No, it's probably not going to cash flow after year one unless interest rates plummet and you can refinance. OR, you can do what your market is telling you will work. Options: 

1. Stay in the home more than 1 year. Sounds like this is the area that you want to live in, so why not stay there? Saving in rent/mortgage will allow you to save at a much higher rate, so you can purchase a strictly investment property either in your area or out of state if you don't like the options in your area. 
2. When you move out, rent by the room. It's more work, yes, but if you'd prefer that to 'paying' for your investment a few hundred a month, then maybe it's worth the work. 
3. Make it a STR. These are known to cash flow better, but are of course more work if you manage it yourself.

Keep in mind that your ROI is guaranteed negative if you continue renting, so purchasing a home will always be the better bet in my book. And don't forget the other returns, such as tax benefits, loan paydown by your 'tenants' and appreciation.

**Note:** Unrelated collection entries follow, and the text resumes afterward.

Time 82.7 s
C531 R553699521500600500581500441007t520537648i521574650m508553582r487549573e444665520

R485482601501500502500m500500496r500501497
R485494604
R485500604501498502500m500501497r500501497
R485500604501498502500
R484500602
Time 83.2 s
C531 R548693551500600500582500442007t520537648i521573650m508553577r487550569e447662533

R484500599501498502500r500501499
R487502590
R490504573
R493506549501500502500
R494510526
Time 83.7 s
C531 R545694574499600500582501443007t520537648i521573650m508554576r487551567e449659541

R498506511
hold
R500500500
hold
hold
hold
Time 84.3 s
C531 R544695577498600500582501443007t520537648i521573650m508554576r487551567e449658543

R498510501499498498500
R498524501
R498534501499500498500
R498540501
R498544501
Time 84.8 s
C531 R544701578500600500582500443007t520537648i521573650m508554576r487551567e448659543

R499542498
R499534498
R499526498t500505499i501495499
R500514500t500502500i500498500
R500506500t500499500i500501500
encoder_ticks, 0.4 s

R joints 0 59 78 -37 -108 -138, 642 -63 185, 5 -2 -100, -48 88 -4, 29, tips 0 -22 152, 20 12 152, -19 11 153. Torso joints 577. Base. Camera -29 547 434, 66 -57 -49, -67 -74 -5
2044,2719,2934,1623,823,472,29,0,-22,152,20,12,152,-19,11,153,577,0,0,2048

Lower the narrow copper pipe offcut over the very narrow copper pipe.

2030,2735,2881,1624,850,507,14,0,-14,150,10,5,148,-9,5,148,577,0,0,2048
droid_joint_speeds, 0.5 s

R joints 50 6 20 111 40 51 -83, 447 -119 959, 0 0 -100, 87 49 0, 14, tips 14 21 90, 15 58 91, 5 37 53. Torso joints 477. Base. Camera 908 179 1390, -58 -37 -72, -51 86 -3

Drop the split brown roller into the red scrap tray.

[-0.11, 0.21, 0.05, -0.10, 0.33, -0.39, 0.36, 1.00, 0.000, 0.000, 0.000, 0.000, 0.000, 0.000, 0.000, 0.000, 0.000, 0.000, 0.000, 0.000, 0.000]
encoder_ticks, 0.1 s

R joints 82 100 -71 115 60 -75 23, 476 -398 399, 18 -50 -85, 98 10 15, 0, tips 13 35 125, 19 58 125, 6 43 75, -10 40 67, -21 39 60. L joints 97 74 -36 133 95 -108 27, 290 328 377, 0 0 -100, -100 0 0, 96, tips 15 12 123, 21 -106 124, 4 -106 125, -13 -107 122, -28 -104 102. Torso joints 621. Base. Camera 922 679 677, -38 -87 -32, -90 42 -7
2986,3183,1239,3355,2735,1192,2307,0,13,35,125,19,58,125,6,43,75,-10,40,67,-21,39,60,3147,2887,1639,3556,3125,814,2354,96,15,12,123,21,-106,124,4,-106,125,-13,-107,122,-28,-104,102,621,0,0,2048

Who knows, maybe in two years, LTR rates will go up enough to make it feasible. Maybe you can do the rent by the room for a couple years and then convert to a LTR. Trying to force a certain strategy in your market may not work, so let the market tell you what strategy WILL work. And go from there. 

Happy house hunting!

 Thanks for the info!

The reason house hacking appealed to me wasn't because of the access to 5% down FHA loans, it was more of the loan paydown by tenants and the fact that I wouldn't be "wasting away" rent money every month. I'm in a fortunate position to be able to put 20%+ down on a 3-5bd home in my metro area, so given the larger down payment cashflow after I move out seems almost guaranteed if I do the rent per room strategy (based on some rough calculations). Transferring it to a LTR after a few years of rent appreciation would be ideal, but I'm fine breaking even on the cash flow aspect due to the other areas of net worth growth involved with this strategy.

Given I can put 20% down on my first property, I'm not sure if this is still a strategy you'd advise, or if it'd make sense to research other methods of real estate investing that suit someone in my situation better. Thanks!
 

Post: House Hacking in Metro Area

Sam HatchPosted
  • Posts 2
  • Votes 8

Hey all,

I'm looking to purchase my first property within the next 6-9 months and was researching the possibility of house hacking it. From most of the SFH house hack examples I've seen, it's individuals getting seemingly good deals on 4-5 bd homes, or putting in a little extra rehab upfront, which allows them to have a positive net cash flow after they move out year one. I live in a metro area and would like to stay in this area, if possible, but I'm finding it hard to source any properties, even for example sake, that would allow the property to have a positive cash flow after I move out after the first year. Many 4-5 bd homes are going for 400-500k, while the rent for those are around 2.5-3k/month, leaving the mortgage + expenses to be higher than any potential rent from a single family. It seems like to make a majority of these instances work I'd have to continue to rent out room-by-room after year one, which seems like a tall task.


Wondering if anyone has had success in metro areas, and if so what you looked for when purchasing the home, and how you were able to maintain a positive cash flow after year one. Or if you're focused primarily on a positive net worth return, in which case I could see losing a few hundred dollars a month in exchange for loan repayment and appreciation worth it in your book. Thanks!